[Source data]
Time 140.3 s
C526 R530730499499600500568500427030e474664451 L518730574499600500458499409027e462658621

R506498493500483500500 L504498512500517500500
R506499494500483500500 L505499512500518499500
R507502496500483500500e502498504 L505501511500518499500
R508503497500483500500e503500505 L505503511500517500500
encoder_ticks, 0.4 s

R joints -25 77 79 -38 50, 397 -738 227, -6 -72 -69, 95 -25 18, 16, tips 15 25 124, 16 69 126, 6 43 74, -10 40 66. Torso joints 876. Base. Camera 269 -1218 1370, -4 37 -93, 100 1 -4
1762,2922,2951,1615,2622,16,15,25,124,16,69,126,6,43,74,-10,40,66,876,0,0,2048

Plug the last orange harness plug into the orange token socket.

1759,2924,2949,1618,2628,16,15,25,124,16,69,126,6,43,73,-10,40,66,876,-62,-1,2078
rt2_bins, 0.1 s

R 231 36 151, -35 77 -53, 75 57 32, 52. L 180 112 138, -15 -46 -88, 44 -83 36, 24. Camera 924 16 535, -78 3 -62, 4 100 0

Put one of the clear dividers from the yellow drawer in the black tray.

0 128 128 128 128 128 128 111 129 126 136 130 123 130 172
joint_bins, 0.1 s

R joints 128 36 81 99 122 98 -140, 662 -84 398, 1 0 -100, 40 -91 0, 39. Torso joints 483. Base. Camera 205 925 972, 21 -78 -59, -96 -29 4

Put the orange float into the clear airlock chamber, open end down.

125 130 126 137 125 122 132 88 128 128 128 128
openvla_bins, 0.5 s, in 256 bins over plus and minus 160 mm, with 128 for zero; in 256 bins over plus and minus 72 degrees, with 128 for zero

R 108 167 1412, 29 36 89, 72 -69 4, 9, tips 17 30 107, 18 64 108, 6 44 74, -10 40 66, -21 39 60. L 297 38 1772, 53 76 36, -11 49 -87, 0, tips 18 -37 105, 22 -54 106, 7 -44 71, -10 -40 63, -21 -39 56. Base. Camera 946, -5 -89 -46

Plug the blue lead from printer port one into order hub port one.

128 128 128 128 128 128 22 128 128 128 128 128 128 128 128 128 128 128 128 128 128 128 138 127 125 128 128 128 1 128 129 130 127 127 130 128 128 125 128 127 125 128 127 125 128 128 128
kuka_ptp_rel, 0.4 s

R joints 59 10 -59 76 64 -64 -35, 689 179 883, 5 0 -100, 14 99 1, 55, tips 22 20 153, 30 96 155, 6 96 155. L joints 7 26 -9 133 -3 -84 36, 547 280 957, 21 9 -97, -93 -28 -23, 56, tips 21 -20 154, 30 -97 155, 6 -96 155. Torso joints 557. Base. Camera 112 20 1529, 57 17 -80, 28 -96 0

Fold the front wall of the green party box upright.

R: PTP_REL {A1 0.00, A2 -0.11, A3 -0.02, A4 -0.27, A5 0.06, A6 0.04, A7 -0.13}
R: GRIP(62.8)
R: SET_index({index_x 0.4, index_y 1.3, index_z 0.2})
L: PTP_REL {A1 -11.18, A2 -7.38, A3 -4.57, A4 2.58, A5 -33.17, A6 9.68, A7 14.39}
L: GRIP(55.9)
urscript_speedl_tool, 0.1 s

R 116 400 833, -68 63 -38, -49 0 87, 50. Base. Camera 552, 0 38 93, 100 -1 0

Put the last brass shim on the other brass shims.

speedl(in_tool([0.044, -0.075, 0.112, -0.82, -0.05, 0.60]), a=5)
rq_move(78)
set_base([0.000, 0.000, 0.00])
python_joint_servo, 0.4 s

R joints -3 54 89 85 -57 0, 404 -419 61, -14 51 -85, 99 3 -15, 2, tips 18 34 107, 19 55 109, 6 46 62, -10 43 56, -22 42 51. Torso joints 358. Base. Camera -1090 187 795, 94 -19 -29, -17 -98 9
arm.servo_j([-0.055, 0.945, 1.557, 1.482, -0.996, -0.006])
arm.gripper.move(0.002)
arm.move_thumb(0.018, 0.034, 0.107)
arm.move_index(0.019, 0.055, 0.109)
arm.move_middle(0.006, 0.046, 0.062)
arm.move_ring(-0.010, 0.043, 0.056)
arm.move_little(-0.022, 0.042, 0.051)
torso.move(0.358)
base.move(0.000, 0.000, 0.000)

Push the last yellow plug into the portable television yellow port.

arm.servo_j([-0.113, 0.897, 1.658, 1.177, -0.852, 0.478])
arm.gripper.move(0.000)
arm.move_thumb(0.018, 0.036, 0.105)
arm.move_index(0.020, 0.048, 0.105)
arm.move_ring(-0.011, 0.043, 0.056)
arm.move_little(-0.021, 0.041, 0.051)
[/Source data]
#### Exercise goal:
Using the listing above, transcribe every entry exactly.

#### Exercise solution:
Time 140.3 s
C526 R530730499499600500568500427030e474664451 L518730574499600500458499409027e462658621

R506498493500483500500 L504498512500517500500
R506499494500483500500 L505499512500518499500
R507502496500483500500e502498504 L505501511500518499500
R508503497500483500500e503500505 L505503511500517500500
encoder_ticks, 0.4 s

R joints -25 77 79 -38 50, 397 -738 227, -6 -72 -69, 95 -25 18, 16, tips 15 25 124, 16 69 126, 6 43 74, -10 40 66. Torso joints 876. Base. Camera 269 -1218 1370, -4 37 -93, 100 1 -4
1762,2922,2951,1615,2622,16,15,25,124,16,69,126,6,43,74,-10,40,66,876,0,0,2048

Plug the last orange harness plug into the orange token socket.

1759,2924,2949,1618,2628,16,15,25,124,16,69,126,6,43,73,-10,40,66,876,-62,-1,2078
rt2_bins, 0.1 s

R 231 36 151, -35 77 -53, 75 57 32, 52. L 180 112 138, -15 -46 -88, 44 -83 36, 24. Camera 924 16 535, -78 3 -62, 4 100 0

Put one of the clear dividers from the yellow drawer in the black tray.

0 128 128 128 128 128 128 111 129 126 136 130 123 130 172
joint_bins, 0.1 s

R joints 128 36 81 99 122 98 -140, 662 -84 398, 1 0 -100, 40 -91 0, 39. Torso joints 483. Base. Camera 205 925 972, 21 -78 -59, -96 -29 4

Put the orange float into the clear airlock chamber, open end down.

125 130 126 137 125 122 132 88 128 128 128 128
openvla_bins, 0.5 s, in 256 bins over plus and minus 160 mm, with 128 for zero; in 256 bins over plus and minus 72 degrees, with 128 for zero

R 108 167 1412, 29 36 89, 72 -69 4, 9, tips 17 30 107, 18 64 108, 6 44 74, -10 40 66, -21 39 60. L 297 38 1772, 53 76 36, -11 49 -87, 0, tips 18 -37 105, 22 -54 106, 7 -44 71, -10 -40 63, -21 -39 56. Base. Camera 946, -5 -89 -46

Plug the blue lead from printer port one into order hub port one.

128 128 128 128 128 128 22 128 128 128 128 128 128 128 128 128 128 128 128 128 128 128 138 127 125 128 128 128 1 128 129 130 127 127 130 128 128 125 128 127 125 128 127 125 128 128 128
kuka_ptp_rel, 0.4 s

R joints 59 10 -59 76 64 -64 -35, 689 179 883, 5 0 -100, 14 99 1, 55, tips 22 20 153, 30 96 155, 6 96 155. L joints 7 26 -9 133 -3 -84 36, 547 280 957, 21 9 -97, -93 -28 -23, 56, tips 21 -20 154, 30 -97 155, 6 -96 155. Torso joints 557. Base. Camera 112 20 1529, 57 17 -80, 28 -96 0

Fold the front wall of the green party box upright.

R: PTP_REL {A1 0.00, A2 -0.11, A3 -0.02, A4 -0.27, A5 0.06, A6 0.04, A7 -0.13}
R: GRIP(62.8)
R: SET_index({index_x 0.4, index_y 1.3, index_z 0.2})
L: PTP_REL {A1 -11.18, A2 -7.38, A3 -4.57, A4 2.58, A5 -33.17, A6 9.68, A7 14.39}
L: GRIP(55.9)
urscript_speedl_tool, 0.1 s

R 116 400 833, -68 63 -38, -49 0 87, 50. Base. Camera 552, 0 38 93, 100 -1 0

Put the last brass shim on the other brass shims.

speedl(in_tool([0.044, -0.075, 0.112, -0.82, -0.05, 0.60]), a=5)
rq_move(78)
set_base([0.000, 0.000, 0.00])
python_joint_servo, 0.4 s

R joints -3 54 89 85 -57 0, 404 -419 61, -14 51 -85, 99 3 -15, 2, tips 18 34 107, 19 55 109, 6 46 62, -10 43 56, -22 42 51. Torso joints 358. Base. Camera -1090 187 795, 94 -19 -29, -17 -98 9
arm.servo_j([-0.055, 0.945, 1.557, 1.482, -0.996, -0.006])
arm.gripper.move(0.002)
arm.move_thumb(0.018, 0.034, 0.107)
arm.move_index(0.019, 0.055, 0.109)
arm.move_middle(0.006, 0.046, 0.062)
arm.move_ring(-0.010, 0.043, 0.056)
arm.move_little(-0.022, 0.042, 0.051)
torso.move(0.358)
base.move(0.000, 0.000, 0.000)

Push the last yellow plug into the portable television yellow port.

arm.servo_j([-0.113, 0.897, 1.658, 1.177, -0.852, 0.478])
arm.gripper.move(0.000)
arm.move_thumb(0.018, 0.036, 0.105)
arm.move_index(0.020, 0.048, 0.105)
arm.move_ring(-0.011, 0.043, 0.056)
arm.move_little(-0.021, 0.041, 0.051)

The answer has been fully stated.